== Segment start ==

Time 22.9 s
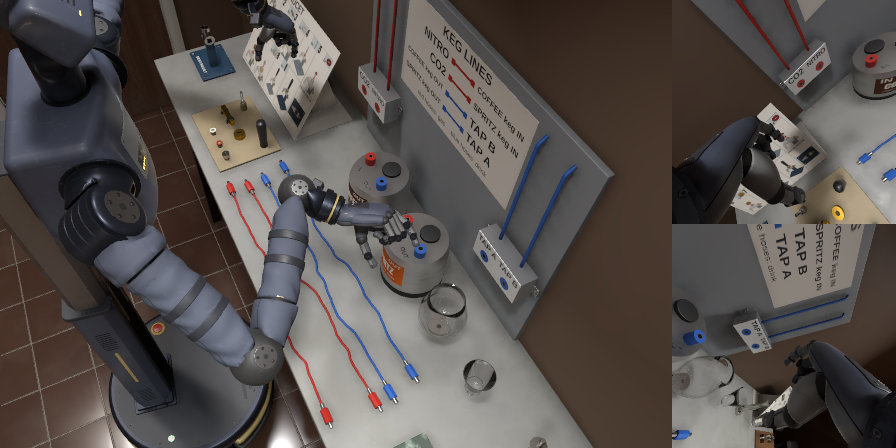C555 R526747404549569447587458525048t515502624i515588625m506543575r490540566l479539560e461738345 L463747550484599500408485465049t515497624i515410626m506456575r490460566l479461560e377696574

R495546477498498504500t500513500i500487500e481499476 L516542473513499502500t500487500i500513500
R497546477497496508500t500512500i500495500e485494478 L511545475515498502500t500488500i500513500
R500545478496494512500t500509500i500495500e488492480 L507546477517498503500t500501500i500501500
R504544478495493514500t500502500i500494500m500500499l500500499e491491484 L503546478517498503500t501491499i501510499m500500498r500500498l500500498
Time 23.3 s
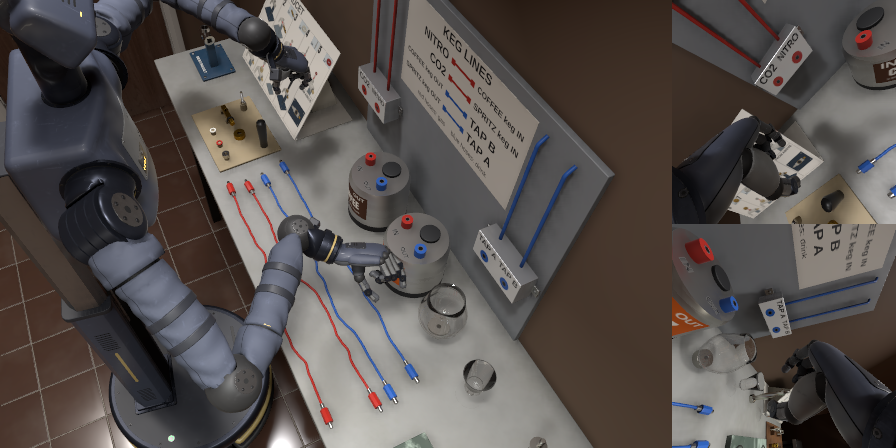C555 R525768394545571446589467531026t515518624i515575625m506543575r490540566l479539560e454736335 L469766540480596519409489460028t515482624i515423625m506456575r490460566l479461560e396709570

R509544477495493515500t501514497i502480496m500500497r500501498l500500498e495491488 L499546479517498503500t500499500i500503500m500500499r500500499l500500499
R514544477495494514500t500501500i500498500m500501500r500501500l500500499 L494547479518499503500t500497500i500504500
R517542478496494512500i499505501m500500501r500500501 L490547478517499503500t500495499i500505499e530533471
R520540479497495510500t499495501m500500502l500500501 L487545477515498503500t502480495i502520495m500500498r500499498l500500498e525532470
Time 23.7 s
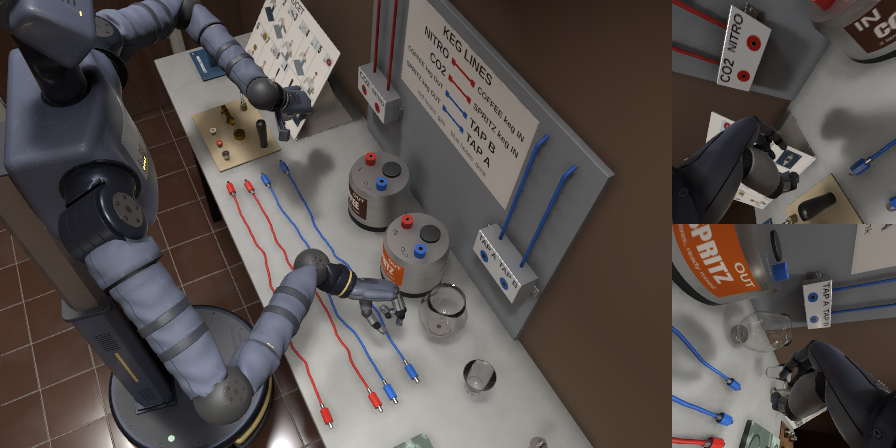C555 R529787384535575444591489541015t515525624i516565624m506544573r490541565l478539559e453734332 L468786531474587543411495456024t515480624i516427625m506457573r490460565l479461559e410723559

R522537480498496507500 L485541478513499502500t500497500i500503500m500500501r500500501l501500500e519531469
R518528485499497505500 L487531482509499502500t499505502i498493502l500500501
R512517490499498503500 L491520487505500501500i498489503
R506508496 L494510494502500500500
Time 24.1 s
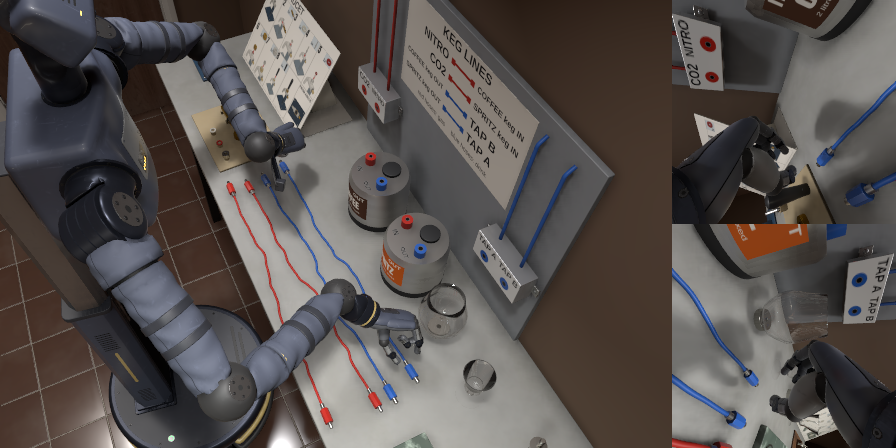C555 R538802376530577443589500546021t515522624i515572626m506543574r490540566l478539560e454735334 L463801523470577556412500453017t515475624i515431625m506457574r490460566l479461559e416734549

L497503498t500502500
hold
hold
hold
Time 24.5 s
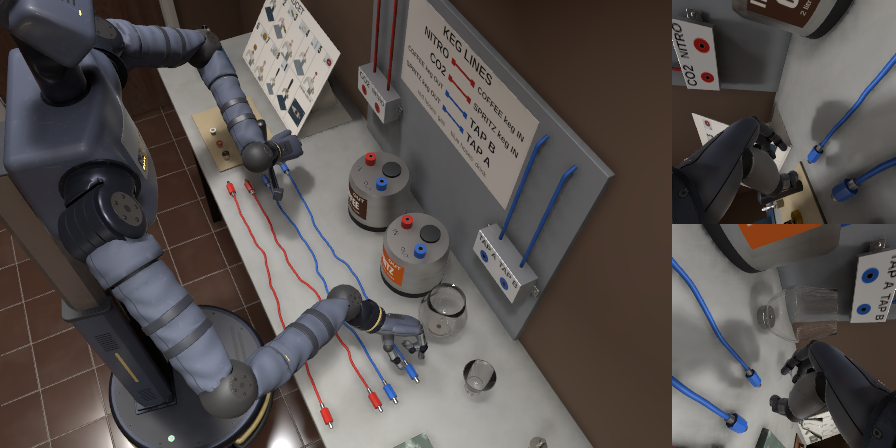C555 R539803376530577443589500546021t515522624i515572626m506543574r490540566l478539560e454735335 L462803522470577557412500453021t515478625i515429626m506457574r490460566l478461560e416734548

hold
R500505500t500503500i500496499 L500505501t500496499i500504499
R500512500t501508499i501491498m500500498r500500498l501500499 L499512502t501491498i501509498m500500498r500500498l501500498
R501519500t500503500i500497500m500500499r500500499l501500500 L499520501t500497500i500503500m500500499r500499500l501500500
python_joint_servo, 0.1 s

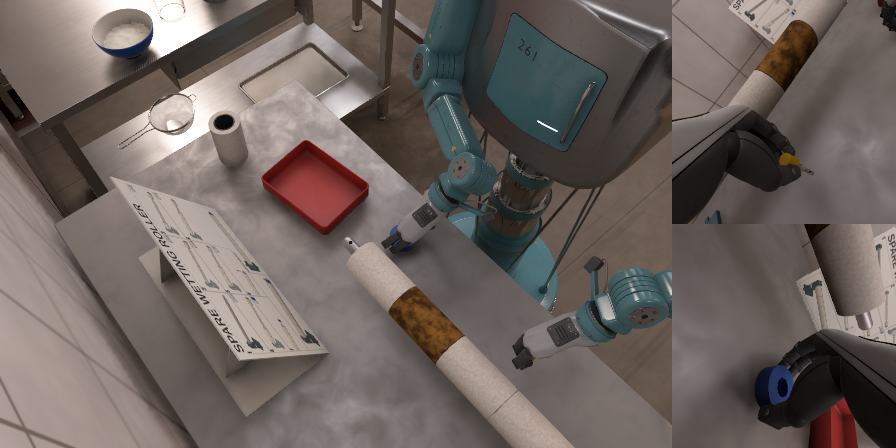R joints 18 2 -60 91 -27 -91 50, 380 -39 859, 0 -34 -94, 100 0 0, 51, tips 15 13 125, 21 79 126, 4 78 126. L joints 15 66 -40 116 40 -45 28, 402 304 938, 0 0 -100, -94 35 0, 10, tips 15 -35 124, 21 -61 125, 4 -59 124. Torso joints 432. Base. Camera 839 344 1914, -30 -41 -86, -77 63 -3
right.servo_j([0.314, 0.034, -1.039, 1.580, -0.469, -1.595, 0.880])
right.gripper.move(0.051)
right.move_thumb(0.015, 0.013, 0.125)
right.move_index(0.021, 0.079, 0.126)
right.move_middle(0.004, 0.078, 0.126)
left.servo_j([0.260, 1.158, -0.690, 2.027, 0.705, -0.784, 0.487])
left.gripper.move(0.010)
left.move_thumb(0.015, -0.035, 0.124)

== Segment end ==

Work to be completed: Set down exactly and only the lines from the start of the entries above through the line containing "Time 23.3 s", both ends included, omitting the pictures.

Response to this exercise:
Time 22.9 s
C555 R526747404549569447587458525048t515502624i515588625m506543575r490540566l479539560e461738345 L463747550484599500408485465049t515497624i515410626m506456575r490460566l479461560e377696574

R495546477498498504500t500513500i500487500e481499476 L516542473513499502500t500487500i500513500
R497546477497496508500t500512500i500495500e485494478 L511545475515498502500t500488500i500513500
R500545478496494512500t500509500i500495500e488492480 L507546477517498503500t500501500i500501500
R504544478495493514500t500502500i500494500m500500499l500500499e491491484 L503546478517498503500t501491499i501510499m500500498r500500498l500500498
Time 23.3 s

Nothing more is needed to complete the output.